So the distribution wouldn't be exactly uniform, it would have some rise/fall on the borders (don't know if that's what Noah was talking about but this caught my attention).
I'm not sure about this, actually, whether the defense is also randomized or if it's simply subtracted from the range. I assumed the latter when I wrote up my order of operations for the thread.
Defense is randomised afterward, you can see it with a character that's all secondary stat (eg. pure dex warrior) there's still some variation in damage with no str at all, if you're hitting something with more than 0 defense.

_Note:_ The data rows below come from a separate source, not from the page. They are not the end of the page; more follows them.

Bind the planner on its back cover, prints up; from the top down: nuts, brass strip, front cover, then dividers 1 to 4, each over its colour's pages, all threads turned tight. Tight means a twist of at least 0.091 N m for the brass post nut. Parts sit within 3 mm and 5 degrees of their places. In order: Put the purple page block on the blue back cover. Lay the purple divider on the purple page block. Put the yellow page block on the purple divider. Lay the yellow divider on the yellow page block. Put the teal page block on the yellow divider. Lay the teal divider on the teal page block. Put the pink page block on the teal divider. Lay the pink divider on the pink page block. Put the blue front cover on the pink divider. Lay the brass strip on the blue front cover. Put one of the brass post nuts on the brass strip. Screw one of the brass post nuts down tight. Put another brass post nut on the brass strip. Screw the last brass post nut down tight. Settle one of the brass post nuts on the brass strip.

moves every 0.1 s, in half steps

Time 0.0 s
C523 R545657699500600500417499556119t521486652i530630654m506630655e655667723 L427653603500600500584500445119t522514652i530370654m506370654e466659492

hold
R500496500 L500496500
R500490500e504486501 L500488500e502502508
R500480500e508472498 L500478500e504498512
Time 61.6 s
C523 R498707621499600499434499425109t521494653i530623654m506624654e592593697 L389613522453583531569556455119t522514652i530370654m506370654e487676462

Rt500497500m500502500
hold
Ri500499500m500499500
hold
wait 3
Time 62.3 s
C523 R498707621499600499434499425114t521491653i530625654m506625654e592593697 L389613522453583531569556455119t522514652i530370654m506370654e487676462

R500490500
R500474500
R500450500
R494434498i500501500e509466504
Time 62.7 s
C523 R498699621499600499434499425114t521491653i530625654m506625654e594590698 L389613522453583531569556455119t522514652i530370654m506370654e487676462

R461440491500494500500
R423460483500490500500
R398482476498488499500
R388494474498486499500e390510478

Lucida Wrote:Mm, interesting. I never thought of the binary approach.
Edit: But it actually doesn't save time if you want to calculate each p_n anyway. Hm...
Code:
function convolute(a, b)
local p = {
min = a.min + b.min,
max = a.max + b.max,
}
for n = p.min, p.max do
local sum = 0
for k = math.max(a.min, n-b.max), math.min(a.max, n-b.min) do
sum = sum + a[k]*b[n-k]
end
p[n] = sum
end
return p
end
Time complexity
The convolution step as I've written it here has time complexity O(r1*r2) where r1 is the range of the larger interval and r2 is the range of the smaller interval. I tried to explain why without using example numbers, but it was too hard.
Assume interval 1 is [200, 700] and interval 2 is [100, 300]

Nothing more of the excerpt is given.